Experimental study of the boron and air effects on iodine transport in the primary circuit during a severe nuclear accident

In case of a severe accident in a nuclear reactor, radioactive iodine may be released into the environment, impacting significantly on the source term. Determination of the amount released, and of the physical state of iodine (gaseous or solid aerosol form), is thus a major issue, regarding the improvement of the accident management and mitigation measures An experimental study has been launched at VTT to investigate the behaviour of iodine containing deposits on primary circuit surfaces during a severe nuclear accident. Caesium iodide was used as a precursor material in order to study the effects of carrier gas composition (varying H₂/H₂O molar ratio) on the release of gaseous iodine from the precursor. A special interest was on the behaviour under presence of air, and the effect of CsI mixed with boron and/or caesium hydroxide was also examined At first, the influence of boron on the caesium iodide behaviour at 650°C under three atmospheres: Ar/H₂O, Ar/H₂O/H₂ and Ar/Air was investigated.
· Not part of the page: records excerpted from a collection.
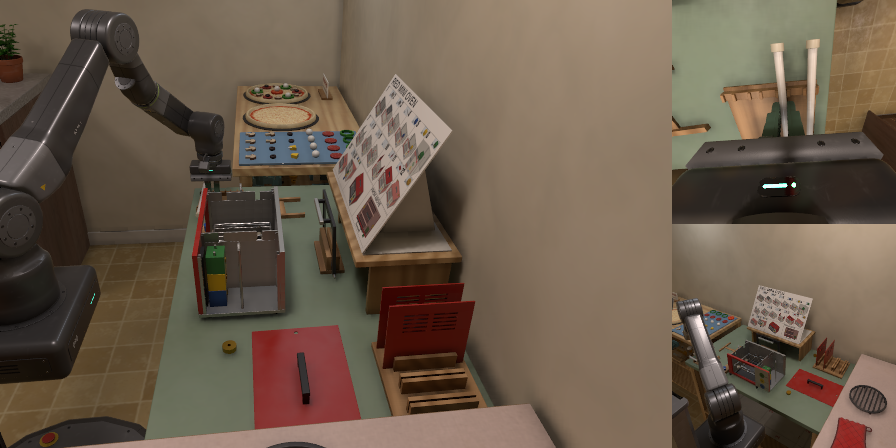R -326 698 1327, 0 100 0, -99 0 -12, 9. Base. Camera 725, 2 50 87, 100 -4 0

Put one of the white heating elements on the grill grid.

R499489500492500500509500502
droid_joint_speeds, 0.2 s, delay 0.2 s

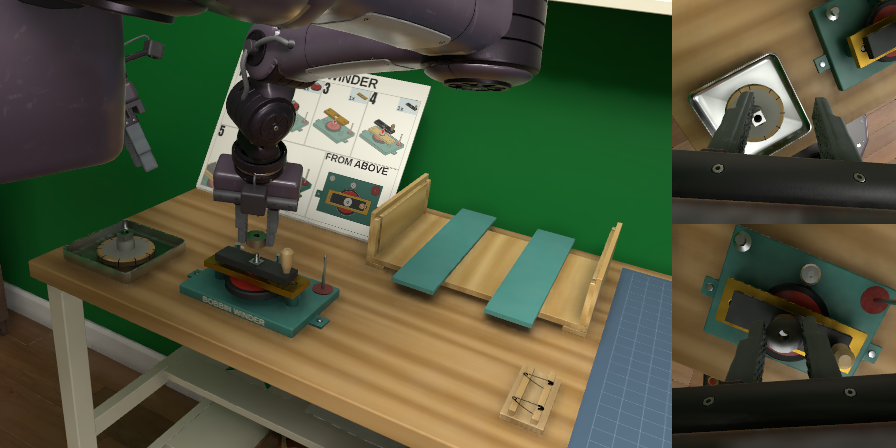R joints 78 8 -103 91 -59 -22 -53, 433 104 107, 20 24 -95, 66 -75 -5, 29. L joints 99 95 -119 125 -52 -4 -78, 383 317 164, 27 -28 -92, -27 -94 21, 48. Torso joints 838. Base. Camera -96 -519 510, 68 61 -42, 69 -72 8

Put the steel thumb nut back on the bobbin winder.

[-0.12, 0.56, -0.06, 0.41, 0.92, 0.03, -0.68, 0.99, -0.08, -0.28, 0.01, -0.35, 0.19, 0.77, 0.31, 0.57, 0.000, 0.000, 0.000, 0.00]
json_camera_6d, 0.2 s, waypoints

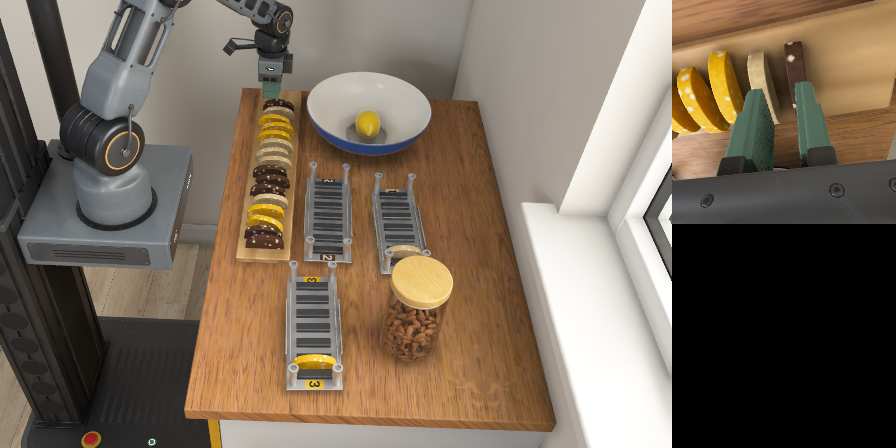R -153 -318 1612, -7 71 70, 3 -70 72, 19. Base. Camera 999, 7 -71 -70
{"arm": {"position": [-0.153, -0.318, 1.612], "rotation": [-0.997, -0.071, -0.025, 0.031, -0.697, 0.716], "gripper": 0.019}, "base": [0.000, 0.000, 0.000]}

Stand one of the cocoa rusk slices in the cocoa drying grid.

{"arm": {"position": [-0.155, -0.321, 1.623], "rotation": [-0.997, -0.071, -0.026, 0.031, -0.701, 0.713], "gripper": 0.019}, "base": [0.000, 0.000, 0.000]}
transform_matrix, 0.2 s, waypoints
The experiments showed that the transport of gaseous iodine is enhanced by the presence of boron, because of the formation of a glassy caesium borate compound in the crucible, suggesting that a reaction between condensed caesium iodide and boron is possible on the surface of primary circuit in these conditions. The amount of steam present in the carrier gas, more than air, seems to have an influence on the caesium borate formation Secondly, experiments were performed with a precursor mixture of CsI, CsOH and B₂O₃. The aim was to have an initial Cs/I molar ratio higher than one, which is more representative to the conditions in case of the severe nuclear accident. Preliminary results have shown that the amount of gaseous iodine is higher than the iodine containing particles. Presence of boron still tends to favour the formation of gaseous iodine.